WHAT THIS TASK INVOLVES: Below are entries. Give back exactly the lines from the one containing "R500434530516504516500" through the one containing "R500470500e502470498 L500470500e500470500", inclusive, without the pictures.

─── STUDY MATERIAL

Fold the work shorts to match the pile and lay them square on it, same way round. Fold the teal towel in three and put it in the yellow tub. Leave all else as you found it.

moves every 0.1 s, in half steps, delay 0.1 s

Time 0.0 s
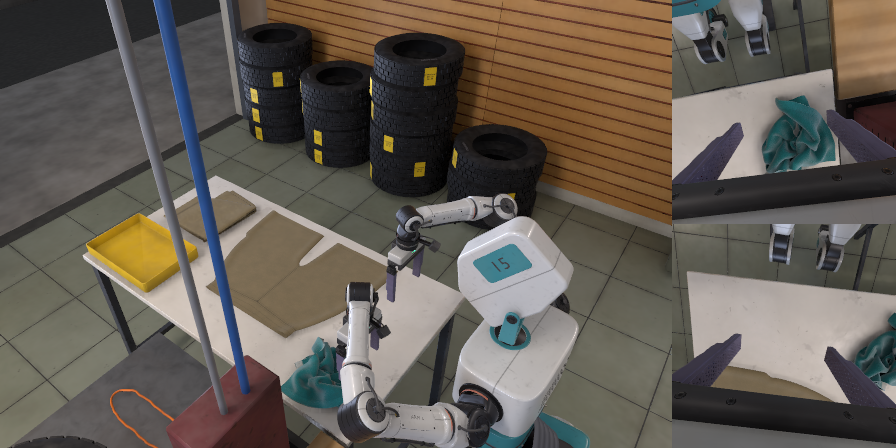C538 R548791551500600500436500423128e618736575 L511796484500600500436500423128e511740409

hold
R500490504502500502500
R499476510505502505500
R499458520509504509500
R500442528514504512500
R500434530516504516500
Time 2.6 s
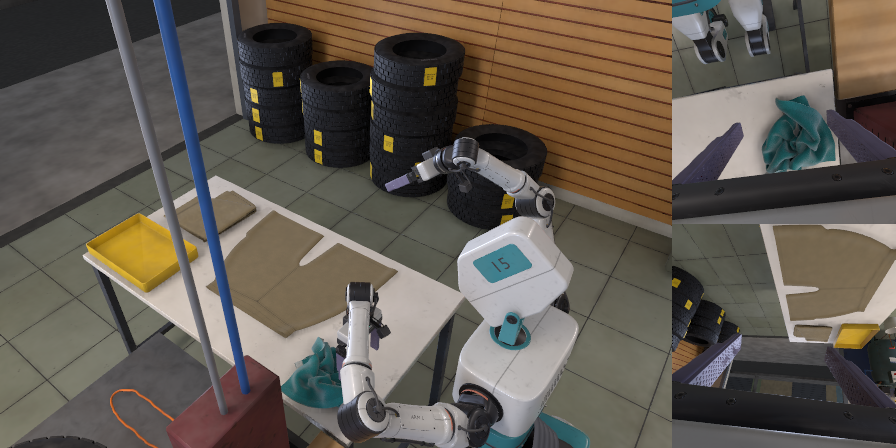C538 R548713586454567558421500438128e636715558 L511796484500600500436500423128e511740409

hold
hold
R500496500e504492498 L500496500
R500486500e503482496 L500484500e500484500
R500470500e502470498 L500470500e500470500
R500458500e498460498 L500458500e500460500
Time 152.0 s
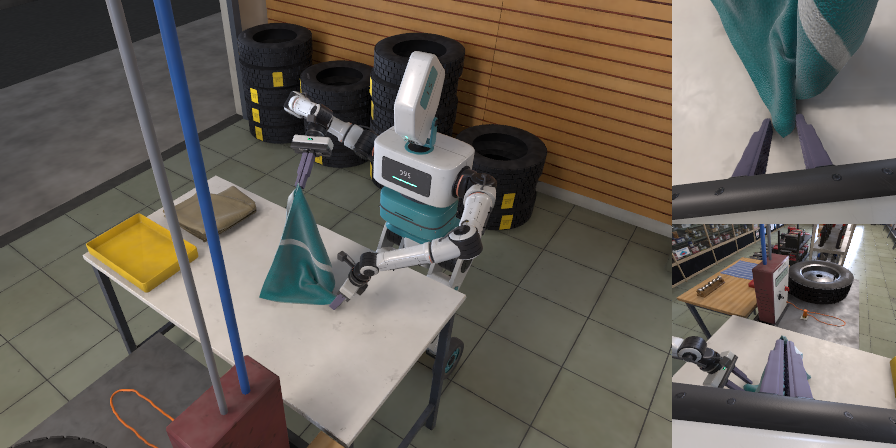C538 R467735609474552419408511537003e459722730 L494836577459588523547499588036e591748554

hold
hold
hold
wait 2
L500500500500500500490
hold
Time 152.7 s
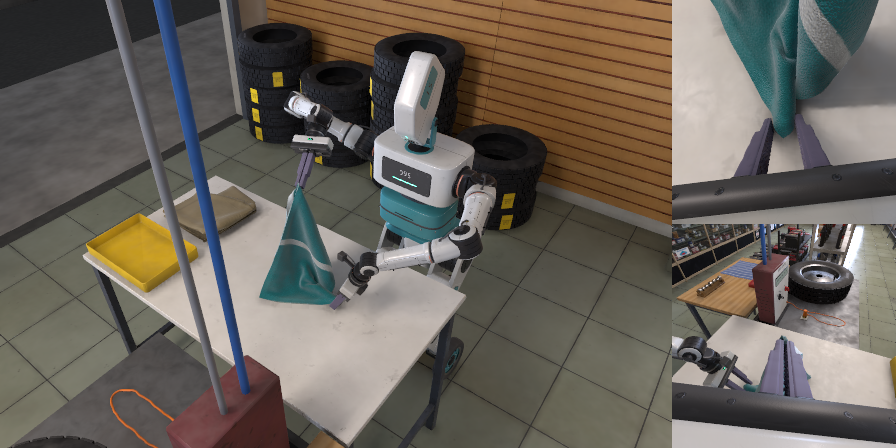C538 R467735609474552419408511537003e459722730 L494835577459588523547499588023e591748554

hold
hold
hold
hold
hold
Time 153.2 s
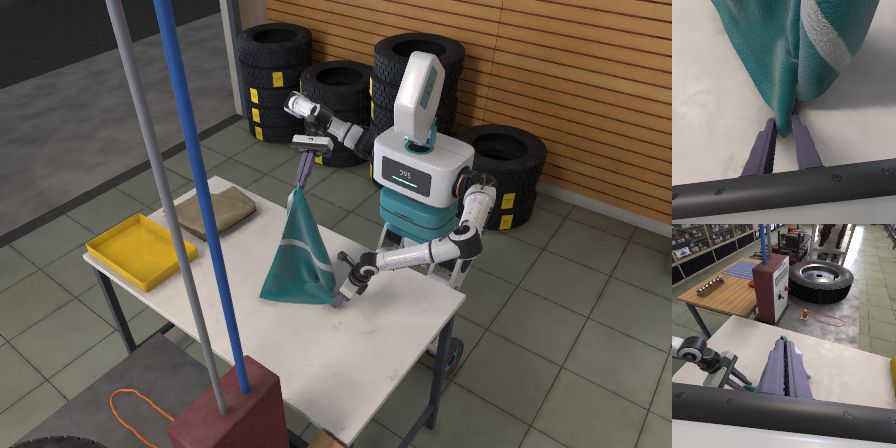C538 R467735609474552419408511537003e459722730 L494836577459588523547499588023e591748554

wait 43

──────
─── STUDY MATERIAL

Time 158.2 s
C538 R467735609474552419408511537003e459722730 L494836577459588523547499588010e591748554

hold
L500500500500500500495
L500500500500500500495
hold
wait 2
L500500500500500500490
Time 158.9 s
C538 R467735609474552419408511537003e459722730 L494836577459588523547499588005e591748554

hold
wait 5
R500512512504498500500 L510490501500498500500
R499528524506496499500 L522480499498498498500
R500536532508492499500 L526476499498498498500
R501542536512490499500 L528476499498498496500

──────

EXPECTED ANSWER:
R500434530516504516500
Time 2.6 s
C538 R548713586454567558421500438128e636715558 L511796484500600500436500423128e511740409

hold
hold
R500496500e504492498 L500496500
R500486500e503482496 L500484500e500484500
R500470500e502470498 L500470500e500470500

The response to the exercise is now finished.